The issue of shortages in essential supplies needed to treat coronavirus has emerged as a fresh challenge to an administration already under scrutiny for its slow response to the outbreak. Lawmakers and governors have urged Trump to use his executive powers to scale up production and individual physicians and nurses have pleaded for a new influx of supplies.
“This is really for the local governments, governors and people within the state, depending the way they divide it up,” Trump said.
He added that if he determines there are shortfalls in essential supplies he would invoke the Defense Production Act. And he suggested questions about his willingness to do so were evidence of media bias.
“You don’t know what we’ve done – you don’t know whether or not we’ve ordered – you don’t know if we’ve invoked it. You don’t know what’s been ordered, what’s not been ordered,” he said, even though in a tweet on Thursday evening he wrote he would only invoke it “it in a worst case scenario in the future.”
Earlier in the day, House Speaker Nancy Pelosi called on Trump to use the Defense Production Act to ramp up production of needed equipment.
“There is not a day to lose,” she said. “We must put more testing, more protective equipment and more ventilators into the hands of our frontline workers immediately.”
Speaking in the same briefing as Trump, Pence said 35 million medical masks were now available to hospitals after an increase in production by Honeywell and 3M. He attributed the change to legislation signed this week that loosened liability regulations on mask makers, allowing the in-demand N95 model to be used in hospitals.
“It’s a very important change,” Pence said.
Still, Trump and Pence’s efforts to cast a rosy glow over the coronavirus outbreak appeared to contradict reality as health care workers raise concerns about supply shortages.
“The President may say that things are being produced, but they sure as heck are not showing up in my state or in the states of all of my colleagues across the country,” Dr. Megan Ranney said on CNN shortly after Trump spoke. “We need those masks and gowns now.”
Asked about the discrepancy between his own assessment that “millions” of masks were available and the anecdotal reports of strapped hospitals, Trump couldn’t answer.
“I cannot explain the gap,” he said. “I’m hearing very good things on the ground.”

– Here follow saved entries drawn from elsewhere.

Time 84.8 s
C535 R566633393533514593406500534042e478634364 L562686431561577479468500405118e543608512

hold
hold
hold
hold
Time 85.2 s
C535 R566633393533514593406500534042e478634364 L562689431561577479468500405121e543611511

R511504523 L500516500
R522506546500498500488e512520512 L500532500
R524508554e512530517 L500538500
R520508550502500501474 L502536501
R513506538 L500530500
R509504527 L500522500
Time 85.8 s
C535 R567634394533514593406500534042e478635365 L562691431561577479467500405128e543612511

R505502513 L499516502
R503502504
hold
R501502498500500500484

During a meeting between Trump and a group of nurses at the White House on Wednesday, a large portion of the conversation revolved around securing more personal protection equipment for health care workers on the front lines of the coronavirus outbreak, according to a person who was in the room.
In the discussion, the President sought to understand why there would be a shortage in that equipment now as opposed to the regular flu season, the person said. After some explanation, the President seemed to understand the concept that the supply was not currently meeting the demand.

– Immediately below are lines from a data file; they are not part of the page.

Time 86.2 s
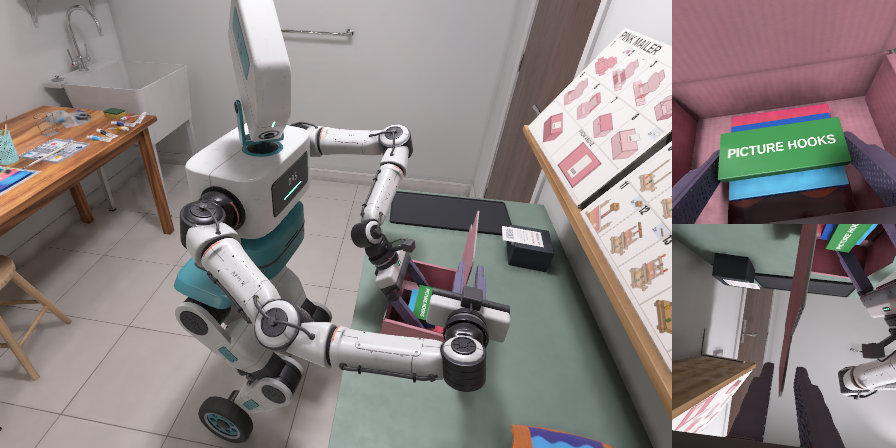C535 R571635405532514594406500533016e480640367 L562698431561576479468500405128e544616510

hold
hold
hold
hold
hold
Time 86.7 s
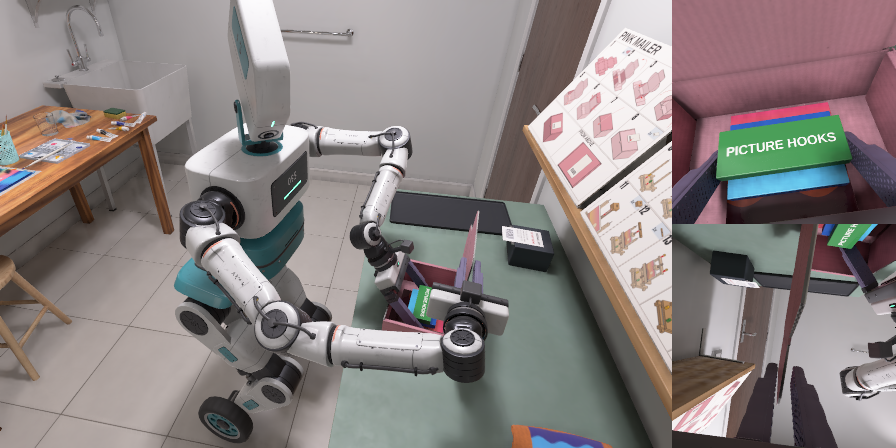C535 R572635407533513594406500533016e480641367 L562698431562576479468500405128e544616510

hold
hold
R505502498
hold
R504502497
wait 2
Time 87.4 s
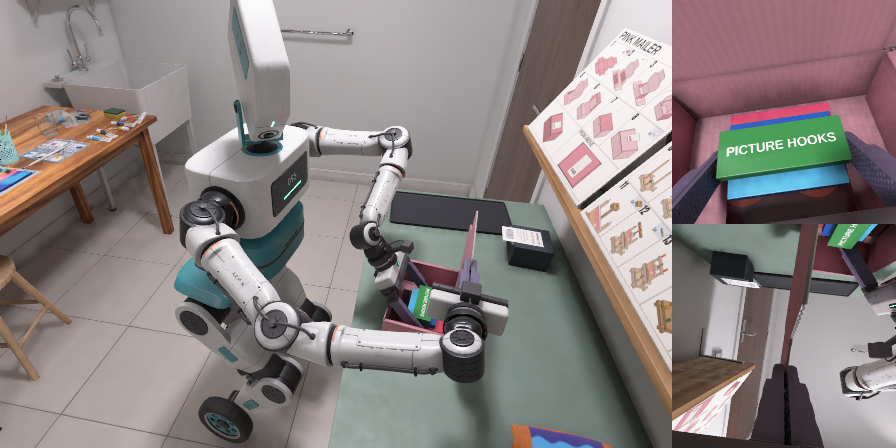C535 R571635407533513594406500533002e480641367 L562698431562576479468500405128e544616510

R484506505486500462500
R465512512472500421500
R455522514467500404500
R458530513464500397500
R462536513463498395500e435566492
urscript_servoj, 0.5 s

The nurses in the meeting applauded Trump for signing the Defense Production Act, and were taken aback when it appeared later he wasn’t planning to use it right away to scale up production of badly needed equipment.

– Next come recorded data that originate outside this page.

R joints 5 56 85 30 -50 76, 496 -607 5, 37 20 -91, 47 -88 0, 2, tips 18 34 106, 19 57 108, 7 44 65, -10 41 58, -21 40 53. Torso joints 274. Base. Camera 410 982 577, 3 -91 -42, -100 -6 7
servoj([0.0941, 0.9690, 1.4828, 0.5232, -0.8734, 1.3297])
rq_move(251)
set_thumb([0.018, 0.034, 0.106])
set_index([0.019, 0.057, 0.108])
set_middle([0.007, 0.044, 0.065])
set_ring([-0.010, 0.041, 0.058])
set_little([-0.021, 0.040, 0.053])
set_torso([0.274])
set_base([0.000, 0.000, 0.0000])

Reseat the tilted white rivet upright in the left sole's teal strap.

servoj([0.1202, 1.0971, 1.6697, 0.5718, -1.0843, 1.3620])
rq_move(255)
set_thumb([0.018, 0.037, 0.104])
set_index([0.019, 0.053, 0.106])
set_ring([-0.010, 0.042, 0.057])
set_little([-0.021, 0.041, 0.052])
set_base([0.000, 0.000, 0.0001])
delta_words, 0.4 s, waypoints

“When I saw it on the television,” said Dr. David Benton, a nursing industry representative who was at the meeting, “I thought, it’s somebody writing the stuff for him.”
“It was so disassociated from what he said this morning at the news conference and what he said to us,” Benton said, describing the tweet as “not connected to where the President was.”
Benton, the CEO of the National Council of State Boards of Nursing, said the need for more supplies was raised several times over the course of the meeting at the White House, both in terms of the need for more personal protective gear and for more ventilators.
“The President did ask about ventilators in terms of how important they were,” Benton said. Members of the group “described to the President how critical these are in terms of getting people back on the road to recovery.”
This story has been updated with additional reporting.